Cluster Bombs
Pepe Escobar, The Real News Network
Cluster bombs are literally hell from above. Anyone who has seen the effects of cluster carpet bombing on innocent civilians - in Afghanistan, Iraq, Lebanon, and in the 60s and 70s in Laos, Cambodia and Vietnam - cannot help to be horrified. A cluster bomb is a canister that opens in mid-air and eject hundreds of "bomblets" across an area of more or less two football fields. These bomblets are little metal balls - as powerful as a hand grenade. When these bomblets explode, there’s a rain of jagged shrapnel. When they explode on the ground with a time delay they kill or maim anyone on a radius of 10 to 15 meters. But as many as 1 in 4 of these bomblets never explode. The place where they fall becomes a minefield. And the victims, afterwards, stepping over them, are in most cases, children.
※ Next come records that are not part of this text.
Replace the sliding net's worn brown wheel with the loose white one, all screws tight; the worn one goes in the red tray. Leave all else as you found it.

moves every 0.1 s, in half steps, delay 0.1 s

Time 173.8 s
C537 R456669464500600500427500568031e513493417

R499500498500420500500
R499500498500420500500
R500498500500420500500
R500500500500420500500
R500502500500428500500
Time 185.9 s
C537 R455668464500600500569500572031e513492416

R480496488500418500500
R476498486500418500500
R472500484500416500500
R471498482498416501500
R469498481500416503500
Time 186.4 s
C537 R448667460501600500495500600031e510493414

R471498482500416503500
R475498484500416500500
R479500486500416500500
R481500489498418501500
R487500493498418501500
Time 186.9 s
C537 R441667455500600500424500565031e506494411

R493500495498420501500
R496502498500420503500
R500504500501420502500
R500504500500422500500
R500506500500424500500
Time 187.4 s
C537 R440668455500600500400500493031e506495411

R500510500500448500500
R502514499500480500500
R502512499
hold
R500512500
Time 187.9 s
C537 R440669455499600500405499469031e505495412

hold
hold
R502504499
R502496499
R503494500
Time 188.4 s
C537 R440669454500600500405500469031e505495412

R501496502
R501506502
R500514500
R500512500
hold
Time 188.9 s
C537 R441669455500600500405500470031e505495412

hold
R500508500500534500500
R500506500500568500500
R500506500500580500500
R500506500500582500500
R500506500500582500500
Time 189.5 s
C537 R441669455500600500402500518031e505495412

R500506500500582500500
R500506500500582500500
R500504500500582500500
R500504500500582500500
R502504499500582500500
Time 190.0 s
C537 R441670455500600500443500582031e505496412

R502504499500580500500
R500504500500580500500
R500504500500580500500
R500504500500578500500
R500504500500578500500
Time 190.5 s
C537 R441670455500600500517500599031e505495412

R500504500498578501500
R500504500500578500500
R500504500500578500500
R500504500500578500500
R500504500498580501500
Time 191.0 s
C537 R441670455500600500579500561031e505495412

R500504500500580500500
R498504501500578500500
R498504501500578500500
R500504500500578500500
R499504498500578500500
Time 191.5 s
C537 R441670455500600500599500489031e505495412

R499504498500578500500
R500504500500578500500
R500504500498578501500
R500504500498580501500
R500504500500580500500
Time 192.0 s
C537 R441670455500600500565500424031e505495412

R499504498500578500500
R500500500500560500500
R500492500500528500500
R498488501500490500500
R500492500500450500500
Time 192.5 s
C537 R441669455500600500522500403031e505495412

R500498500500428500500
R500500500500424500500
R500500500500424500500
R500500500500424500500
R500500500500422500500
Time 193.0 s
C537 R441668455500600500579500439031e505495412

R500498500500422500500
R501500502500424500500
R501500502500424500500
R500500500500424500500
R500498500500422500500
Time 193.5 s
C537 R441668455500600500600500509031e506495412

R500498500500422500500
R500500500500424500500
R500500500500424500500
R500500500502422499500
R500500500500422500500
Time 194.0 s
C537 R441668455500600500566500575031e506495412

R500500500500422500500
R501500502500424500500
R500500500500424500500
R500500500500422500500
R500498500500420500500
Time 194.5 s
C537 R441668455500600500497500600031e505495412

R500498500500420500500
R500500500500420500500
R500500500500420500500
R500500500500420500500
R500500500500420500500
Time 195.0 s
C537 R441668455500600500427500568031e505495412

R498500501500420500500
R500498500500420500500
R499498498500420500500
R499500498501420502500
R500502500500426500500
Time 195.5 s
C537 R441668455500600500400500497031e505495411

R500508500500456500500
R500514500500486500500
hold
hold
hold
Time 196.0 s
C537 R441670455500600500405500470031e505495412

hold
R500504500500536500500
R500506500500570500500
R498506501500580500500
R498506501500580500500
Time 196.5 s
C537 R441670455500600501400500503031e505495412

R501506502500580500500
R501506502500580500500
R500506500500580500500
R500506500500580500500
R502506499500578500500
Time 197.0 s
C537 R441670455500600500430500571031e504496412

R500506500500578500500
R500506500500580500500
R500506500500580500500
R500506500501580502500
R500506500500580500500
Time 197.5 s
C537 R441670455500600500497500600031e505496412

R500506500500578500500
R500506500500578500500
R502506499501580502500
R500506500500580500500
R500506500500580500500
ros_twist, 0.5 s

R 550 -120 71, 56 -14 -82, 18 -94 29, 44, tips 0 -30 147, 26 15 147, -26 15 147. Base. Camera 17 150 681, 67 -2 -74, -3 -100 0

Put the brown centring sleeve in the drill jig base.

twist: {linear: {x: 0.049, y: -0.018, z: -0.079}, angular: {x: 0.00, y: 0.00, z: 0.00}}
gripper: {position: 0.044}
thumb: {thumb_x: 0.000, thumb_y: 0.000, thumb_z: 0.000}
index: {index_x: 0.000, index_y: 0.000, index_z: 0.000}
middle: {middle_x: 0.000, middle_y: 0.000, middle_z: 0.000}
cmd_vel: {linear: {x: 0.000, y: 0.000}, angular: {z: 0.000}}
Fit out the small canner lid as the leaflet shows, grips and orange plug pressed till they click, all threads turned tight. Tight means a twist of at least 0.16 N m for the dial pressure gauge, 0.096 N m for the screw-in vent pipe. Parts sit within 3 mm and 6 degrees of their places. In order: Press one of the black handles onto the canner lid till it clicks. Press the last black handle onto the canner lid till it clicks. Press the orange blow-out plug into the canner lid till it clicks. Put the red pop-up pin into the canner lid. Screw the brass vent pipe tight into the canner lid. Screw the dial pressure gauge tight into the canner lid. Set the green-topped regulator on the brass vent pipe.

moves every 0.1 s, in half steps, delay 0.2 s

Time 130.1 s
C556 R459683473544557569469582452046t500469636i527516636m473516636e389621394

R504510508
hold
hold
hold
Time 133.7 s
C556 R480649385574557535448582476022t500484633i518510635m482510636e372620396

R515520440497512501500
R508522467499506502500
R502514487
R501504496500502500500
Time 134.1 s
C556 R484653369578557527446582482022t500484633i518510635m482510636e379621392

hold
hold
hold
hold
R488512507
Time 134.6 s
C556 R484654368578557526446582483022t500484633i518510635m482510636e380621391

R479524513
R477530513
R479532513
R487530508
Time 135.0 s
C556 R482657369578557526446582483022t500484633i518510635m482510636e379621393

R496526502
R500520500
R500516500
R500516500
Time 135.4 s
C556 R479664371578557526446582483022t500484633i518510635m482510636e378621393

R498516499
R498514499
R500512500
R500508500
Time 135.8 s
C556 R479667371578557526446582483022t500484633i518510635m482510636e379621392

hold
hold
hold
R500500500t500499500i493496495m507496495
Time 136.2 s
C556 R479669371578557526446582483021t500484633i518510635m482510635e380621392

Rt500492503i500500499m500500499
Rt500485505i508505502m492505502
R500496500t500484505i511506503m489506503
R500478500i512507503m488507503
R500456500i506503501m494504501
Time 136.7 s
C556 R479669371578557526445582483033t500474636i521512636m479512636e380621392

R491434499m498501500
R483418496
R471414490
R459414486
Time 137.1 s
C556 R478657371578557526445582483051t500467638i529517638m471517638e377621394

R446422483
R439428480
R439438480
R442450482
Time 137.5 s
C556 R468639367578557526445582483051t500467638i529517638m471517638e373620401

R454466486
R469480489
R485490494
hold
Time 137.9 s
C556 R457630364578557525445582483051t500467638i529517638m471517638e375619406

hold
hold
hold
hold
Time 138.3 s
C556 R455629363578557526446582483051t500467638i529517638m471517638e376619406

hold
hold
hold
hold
Diplomats from 111 nations, meeting in Dublin, have just agreed on a landmark treaty banning cluster bombs. Ban Ki-moon, the UN secretary-general, urged everyone to sign the treaty, I quote, “without delay”. It goes into effect by mid-2009. Who did not agree – and who won’t sign? The biggest producers – and users – of cluster bombs. Israel, Russia, China, India, Pakistan and the number one producer and user, the United States. The US did not even attend the meeting in Dublin.